Obviously, a bunch of startup eVTOL firms and billions of (previously) low interest rate dollars think I'm wrong. My opinion is worth exactly what you paid for it :-)

CTR

I believe Bell is basing their design on the more successful SO 1221 Djinn cold tip jet propulsion applied to a gyrocopter.


https://en.wikipedia.org/wiki/SNCASO_SO.1221_Djinn

FH1100 Pilot

And right there we have the crux of the issue. GROSSLY underestimated. You got that right! These LSD-induced eVTOL fantasies of pilot-less drones flitting about urban areas *below* the tops of the skyscrapers and landing on rooftops or ground-level drone-pads are just silly. First of all, they neglect to factor in the perhaps insurmountable hurdles that will be put in place by the FAA (here in the U.S., anyway). The inability to autorotate may be able to be overcome, but as SplineDrive notes, the FAA *will* require a level of redundancy that may not be possible. Batteries can malfunction; I can see the FAA requiring an extra battery for redundancy. The thought of an emergency parachute is simply laughable.
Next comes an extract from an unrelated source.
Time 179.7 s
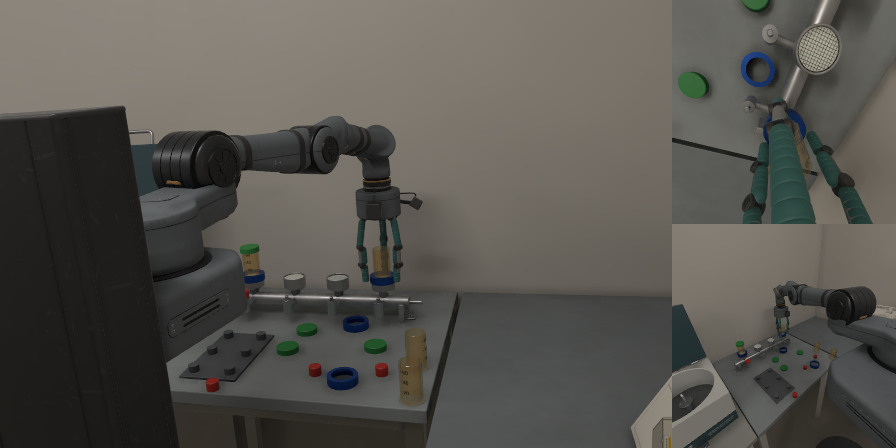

And let's not even talk about crashworthiness! This is 2023, not 1953.

Proponents of these little proof-of-concept vehicles never talk about other things as well. To accommodate four (or so) passengers who don't know much about aircraft and don't care, the hardware (door handles and such) will have to be really heavy-duty, not flimsy like an Enstrom or R-22 door. Passengers are going to want creature comforts - you know, comfortable seats, a nicely-appointed interior...heat in the winter and a/c in the summer. How much weight does that add up to? Can these little eggshells be scaled-up that far? I'm sure that battery technology will improve...but...really? Oh yeah, what happens if a passenger gets airsick and pukes? (Think it won't happen?) Will the drone be able to detect it? Either way, that machine goes out of service.
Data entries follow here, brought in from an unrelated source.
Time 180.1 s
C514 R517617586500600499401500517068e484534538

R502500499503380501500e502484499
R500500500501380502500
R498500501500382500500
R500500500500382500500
The idea of autonomous eVTOL drones zooming around crowded cities is enticing, I'll grant you that. And I don't want to be so arrogant and pessimistic as to say it will *never* happen... But it won't, let's be honest. Not as long as the FAA governs things that fly in the air, and not as long as the public are as risk-averse as they are today. But perhaps I'm wrong! Perhaps people will become *less* risk-averse in the future. Yeah, that could happen...not.

JohnDixson

60 Flt Mech. Sorry for not responding to the following from Post #7:

“It seems that if you could develop a rugged fly by wire system you would be well on your way to simplifying your flight control hydraulic systems.
Regarding V-280, I assume Bell will use what they have learned on their 525 FBW and hydraulic systems. But as you pointed out the standards for such systems for VTOL aircraft aren’t fully established, so how does it all come together in the end?
I just can’t see an aircraft with a mass of push pull tubes, mixers, bellcranks and Hydraulic lines being the future of Army Aviation(or VTOL in general), someone has to crack the code on simplifying these systems, while also keeping redundancy for battle damage or other emergencies.”

As to simplifying hydraulic system, the Canadian MHP S-92 offers a glimpse of the future. All of the hydraulic clap-trap that is required on the top deck in front of the main rotor on S-70 and S-92 models, boost actuators, SAS actuators, control mixer devices, and in the tail cone, the tail rotor control quadrant . There is weight to be saved, maintenance man hours/inspection hours to be eliminated, areas where mistakes in maintenance can cause fatal accidents to be eliminated. There are other capabilities that beckon in the future for FBW, present in some military machines.
This is the one area of helicopter design where general standards do not exist. One sympathizes with the Bell/Augusta 609 and Bell 525 teams in their quest for certification.
Given that the expertise is resident in the OEM’s engineering departments, is the solution a VFS Committee of FBW specialists writing general standards?